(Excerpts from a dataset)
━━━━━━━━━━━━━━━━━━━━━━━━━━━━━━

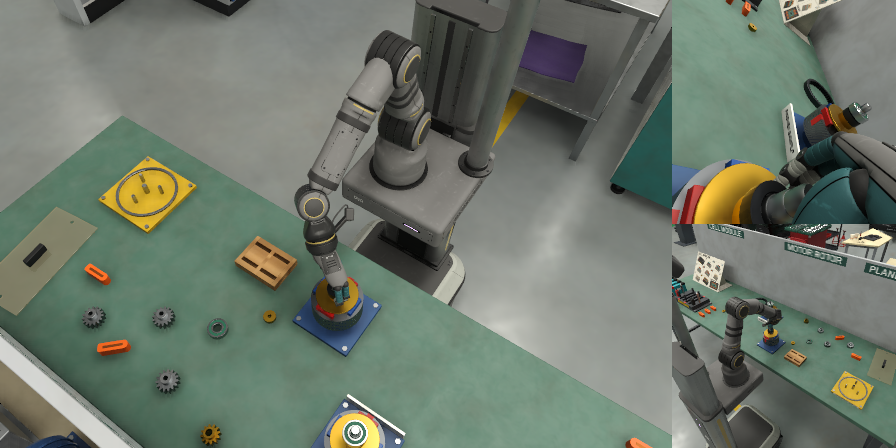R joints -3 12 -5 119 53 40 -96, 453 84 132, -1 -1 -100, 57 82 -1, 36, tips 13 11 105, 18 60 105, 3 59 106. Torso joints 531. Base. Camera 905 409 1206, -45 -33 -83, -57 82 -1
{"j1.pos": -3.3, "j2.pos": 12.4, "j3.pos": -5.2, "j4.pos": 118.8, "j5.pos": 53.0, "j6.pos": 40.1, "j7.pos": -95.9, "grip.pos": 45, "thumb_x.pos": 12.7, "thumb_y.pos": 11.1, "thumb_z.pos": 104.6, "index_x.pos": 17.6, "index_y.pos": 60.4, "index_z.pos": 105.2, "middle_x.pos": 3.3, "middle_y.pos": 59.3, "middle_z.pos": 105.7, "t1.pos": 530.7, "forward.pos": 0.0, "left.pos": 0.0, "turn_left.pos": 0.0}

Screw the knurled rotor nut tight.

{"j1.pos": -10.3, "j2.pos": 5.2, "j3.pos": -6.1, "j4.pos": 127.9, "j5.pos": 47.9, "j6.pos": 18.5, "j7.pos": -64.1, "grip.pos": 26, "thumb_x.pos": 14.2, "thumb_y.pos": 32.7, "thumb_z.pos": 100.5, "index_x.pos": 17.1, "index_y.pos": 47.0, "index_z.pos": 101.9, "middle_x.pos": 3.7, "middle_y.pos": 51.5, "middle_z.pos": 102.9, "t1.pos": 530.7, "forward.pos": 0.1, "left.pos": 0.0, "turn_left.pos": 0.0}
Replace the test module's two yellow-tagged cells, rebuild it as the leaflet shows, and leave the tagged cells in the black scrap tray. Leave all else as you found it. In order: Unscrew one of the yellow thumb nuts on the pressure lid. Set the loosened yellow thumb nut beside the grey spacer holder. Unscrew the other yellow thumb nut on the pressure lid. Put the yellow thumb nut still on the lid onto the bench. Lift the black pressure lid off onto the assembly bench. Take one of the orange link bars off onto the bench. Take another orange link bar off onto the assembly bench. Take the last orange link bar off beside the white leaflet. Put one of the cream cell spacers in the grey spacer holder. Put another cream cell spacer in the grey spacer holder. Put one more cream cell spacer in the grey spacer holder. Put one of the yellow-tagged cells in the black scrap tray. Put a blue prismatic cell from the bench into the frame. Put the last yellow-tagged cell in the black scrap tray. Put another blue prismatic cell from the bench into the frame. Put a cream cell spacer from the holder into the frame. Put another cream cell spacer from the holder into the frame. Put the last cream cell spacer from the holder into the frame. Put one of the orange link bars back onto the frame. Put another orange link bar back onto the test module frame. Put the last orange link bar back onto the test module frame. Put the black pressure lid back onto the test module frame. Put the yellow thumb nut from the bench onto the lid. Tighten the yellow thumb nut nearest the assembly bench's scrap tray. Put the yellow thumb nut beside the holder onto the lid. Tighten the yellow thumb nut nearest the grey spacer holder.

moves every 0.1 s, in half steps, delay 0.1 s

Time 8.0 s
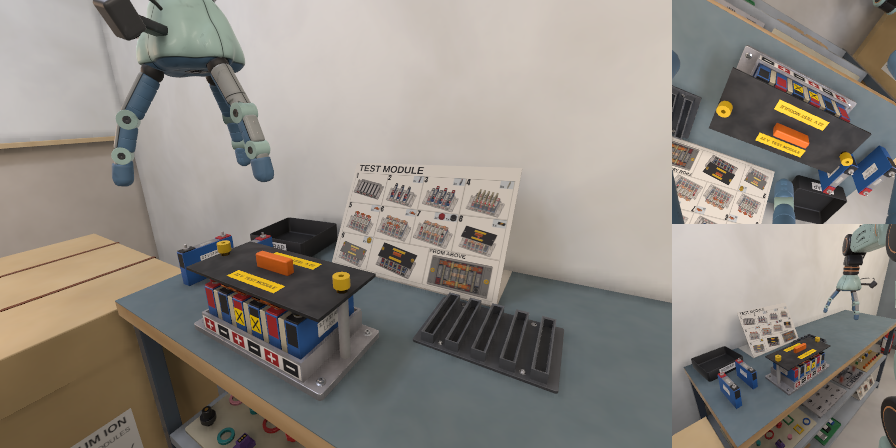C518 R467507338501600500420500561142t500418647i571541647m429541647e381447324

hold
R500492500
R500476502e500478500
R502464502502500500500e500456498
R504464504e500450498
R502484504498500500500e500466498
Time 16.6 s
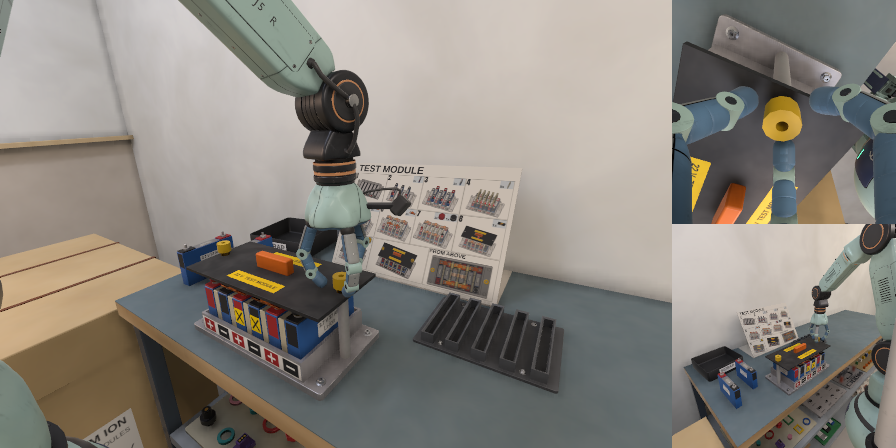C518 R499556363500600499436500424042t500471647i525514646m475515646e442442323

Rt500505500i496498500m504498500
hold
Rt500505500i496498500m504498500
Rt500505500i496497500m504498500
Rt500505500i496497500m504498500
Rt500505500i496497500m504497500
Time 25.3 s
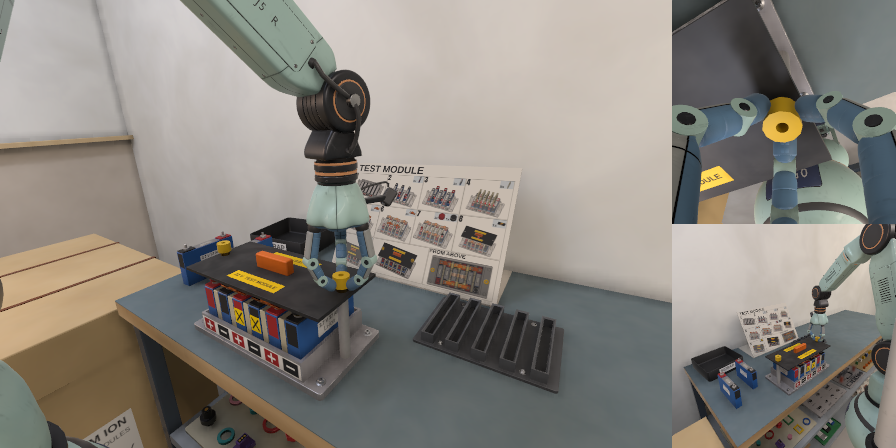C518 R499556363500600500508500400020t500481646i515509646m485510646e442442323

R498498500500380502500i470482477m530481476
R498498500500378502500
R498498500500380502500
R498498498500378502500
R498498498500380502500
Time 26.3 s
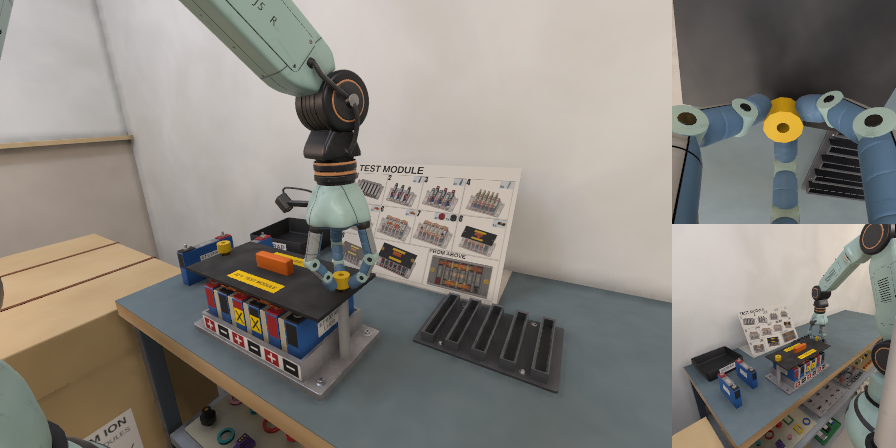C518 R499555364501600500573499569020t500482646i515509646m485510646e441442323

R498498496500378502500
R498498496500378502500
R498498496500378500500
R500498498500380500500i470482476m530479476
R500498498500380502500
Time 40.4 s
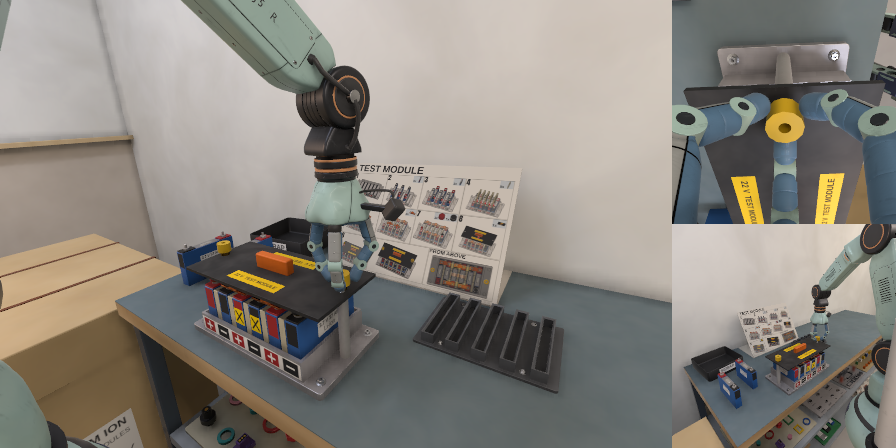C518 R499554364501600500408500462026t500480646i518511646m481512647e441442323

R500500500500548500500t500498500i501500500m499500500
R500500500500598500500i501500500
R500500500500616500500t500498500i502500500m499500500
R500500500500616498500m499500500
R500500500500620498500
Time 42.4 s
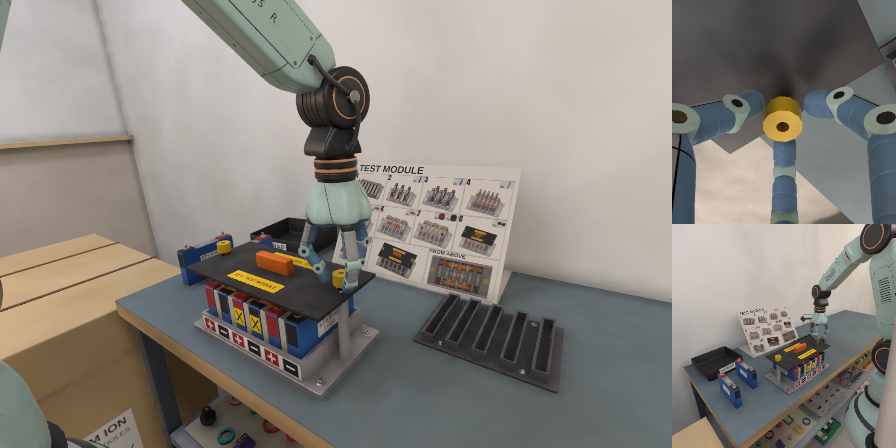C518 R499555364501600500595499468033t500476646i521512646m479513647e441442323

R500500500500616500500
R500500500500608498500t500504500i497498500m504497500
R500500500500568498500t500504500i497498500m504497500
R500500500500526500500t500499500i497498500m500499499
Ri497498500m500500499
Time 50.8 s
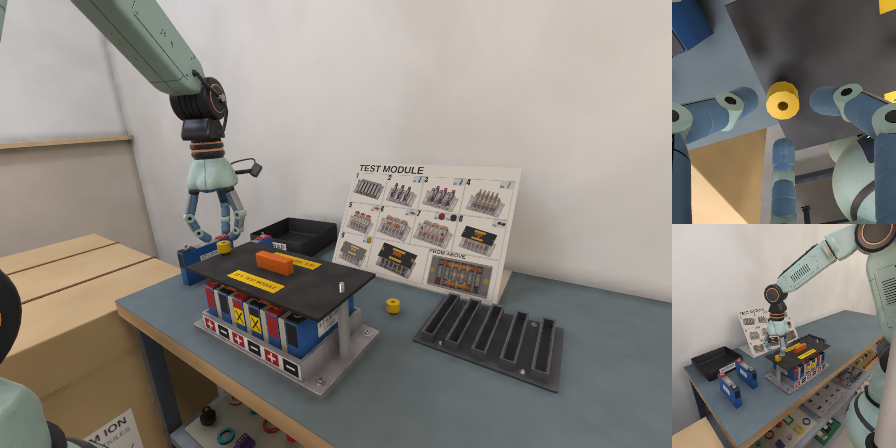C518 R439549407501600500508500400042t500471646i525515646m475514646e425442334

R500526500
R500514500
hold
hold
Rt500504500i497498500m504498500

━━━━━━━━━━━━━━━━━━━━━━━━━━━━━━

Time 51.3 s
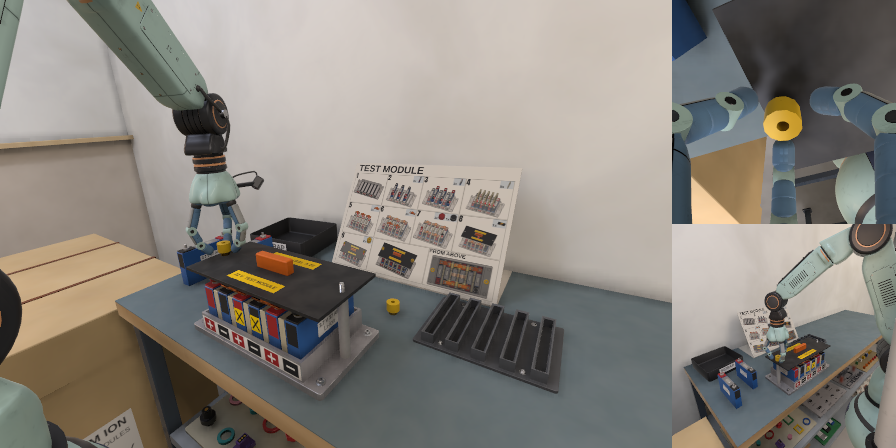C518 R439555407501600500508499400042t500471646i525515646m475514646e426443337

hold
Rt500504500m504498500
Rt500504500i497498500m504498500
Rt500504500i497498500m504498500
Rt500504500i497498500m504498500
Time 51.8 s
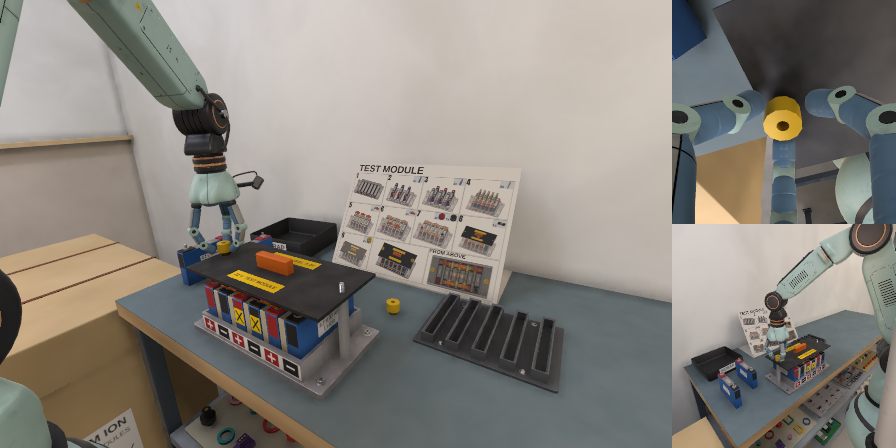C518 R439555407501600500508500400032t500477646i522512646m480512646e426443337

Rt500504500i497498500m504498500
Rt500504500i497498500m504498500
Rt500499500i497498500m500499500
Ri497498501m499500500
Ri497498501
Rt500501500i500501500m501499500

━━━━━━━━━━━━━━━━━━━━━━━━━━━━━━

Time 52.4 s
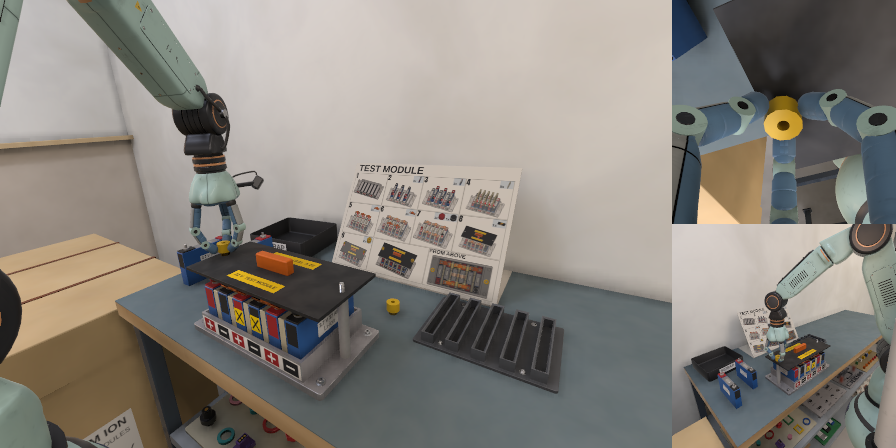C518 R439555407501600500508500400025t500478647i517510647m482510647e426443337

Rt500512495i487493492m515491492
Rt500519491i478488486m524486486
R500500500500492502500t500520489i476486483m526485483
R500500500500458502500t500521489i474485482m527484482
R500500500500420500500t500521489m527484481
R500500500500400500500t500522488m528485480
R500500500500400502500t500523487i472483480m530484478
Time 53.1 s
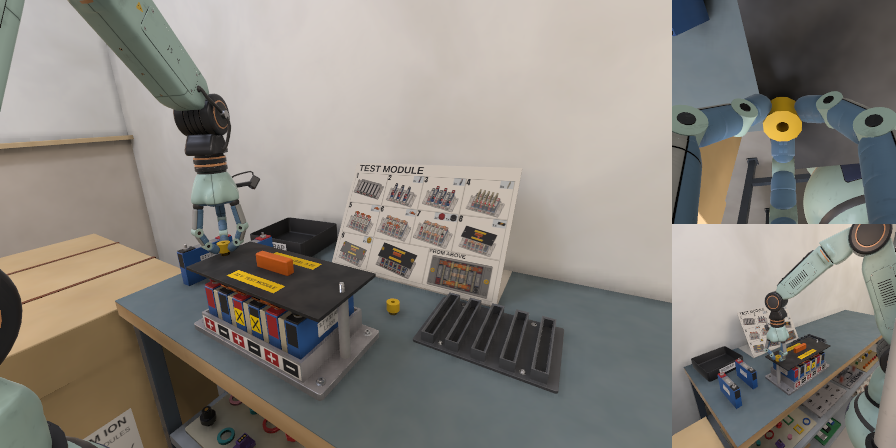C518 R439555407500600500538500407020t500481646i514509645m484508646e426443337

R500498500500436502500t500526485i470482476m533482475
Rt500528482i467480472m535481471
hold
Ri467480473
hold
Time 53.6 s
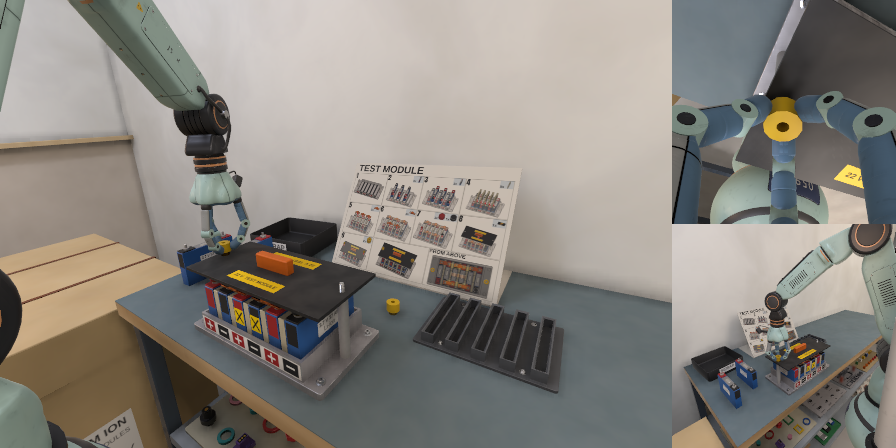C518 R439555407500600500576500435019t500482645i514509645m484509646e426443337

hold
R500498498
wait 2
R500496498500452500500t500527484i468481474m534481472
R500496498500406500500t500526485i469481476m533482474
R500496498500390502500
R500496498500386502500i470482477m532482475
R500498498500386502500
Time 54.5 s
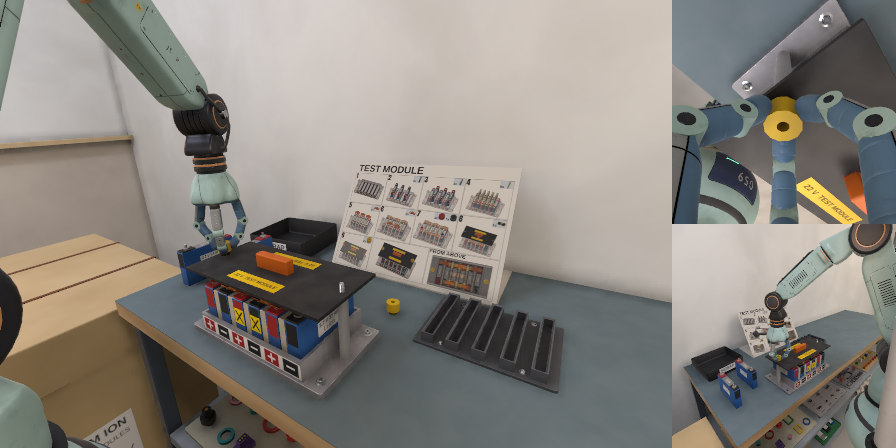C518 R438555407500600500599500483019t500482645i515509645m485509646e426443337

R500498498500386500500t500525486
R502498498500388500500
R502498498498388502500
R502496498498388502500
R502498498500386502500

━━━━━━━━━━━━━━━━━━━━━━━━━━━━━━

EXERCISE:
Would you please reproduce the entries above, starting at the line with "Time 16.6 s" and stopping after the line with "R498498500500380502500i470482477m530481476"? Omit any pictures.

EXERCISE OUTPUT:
Time 16.6 s
C518 R499556363500600499436500424042t500471647i525514646m475515646e442442323

Rt500505500i496498500m504498500
hold
Rt500505500i496498500m504498500
Rt500505500i496497500m504498500
Rt500505500i496497500m504498500
Rt500505500i496497500m504497500
Time 25.3 s
C518 R499556363500600500508500400020t500481646i515509646m485510646e442442323

R498498500500380502500i470482477m530481476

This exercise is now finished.